The end of the old world and the beginning of the new world, the transformation happening through organic life but which is also completely digital - this is one of the possible ways for us to think about what this new NFT ecosystem means for the arts.
Tulip mania and flower breeding as art
Another possible view of the Heterosis project, a satirical angle, is an association with the phenomenon of tulip mania which took place in 17th century Holland, when speculation drove the price of tulip bulbs to extremes. It was one of the most famous market bubbles and crashes of all time. This reminds me in a way of the crazy dynamics of the NFT sphere. Are NFTs something that's sustainable? In this way, the Heterosis crypto art project could be seen as a parody of this tulip mania phenomenon.
I’ve often found myself asking; what is art, where does it come from, who makes it and what is its value in relation to beauty?

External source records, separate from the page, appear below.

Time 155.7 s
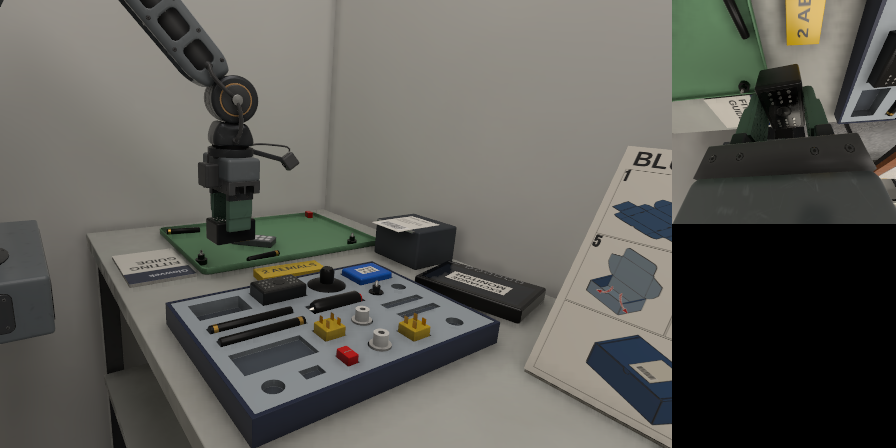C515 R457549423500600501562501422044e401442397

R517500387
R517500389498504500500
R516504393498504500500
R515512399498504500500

In 17th century Holland, a rare tulip bulb could be worth more than a painting of that same tulip. After all, that bulb could produce offsets that could be given away to friends or sold to speculators, something that can’t be said of a painting. Flowers are prehistoric, the work of either a divine creator or a product of highly rarefied natural selection. Considering the amount of time and effort involved in the sophisticated undertaking of breeding flowers, perhaps they qualify as an art form?
This was understandably a debate that occupied the minds of breeders and speculators in the 17th century. In addition to the status of these plants, another burning question surrounded which flowers qualified as being the most beautiful. When does that beauty become commonplace, with the desire for novelty demanding rarer and more distinguished manifestations of beauty?
Witnessing the NFT boom brings Tulip mania and these questions to the fore. How do we create desirable, novel emblems of compelling beauty that also attract speculative interest? The answers appear to mirror that of 17th century Holland, in that beauty is desirable until it is commonplace, then interest shifts to more rarefied images which in turn become the torch bearers of new standards of beauty.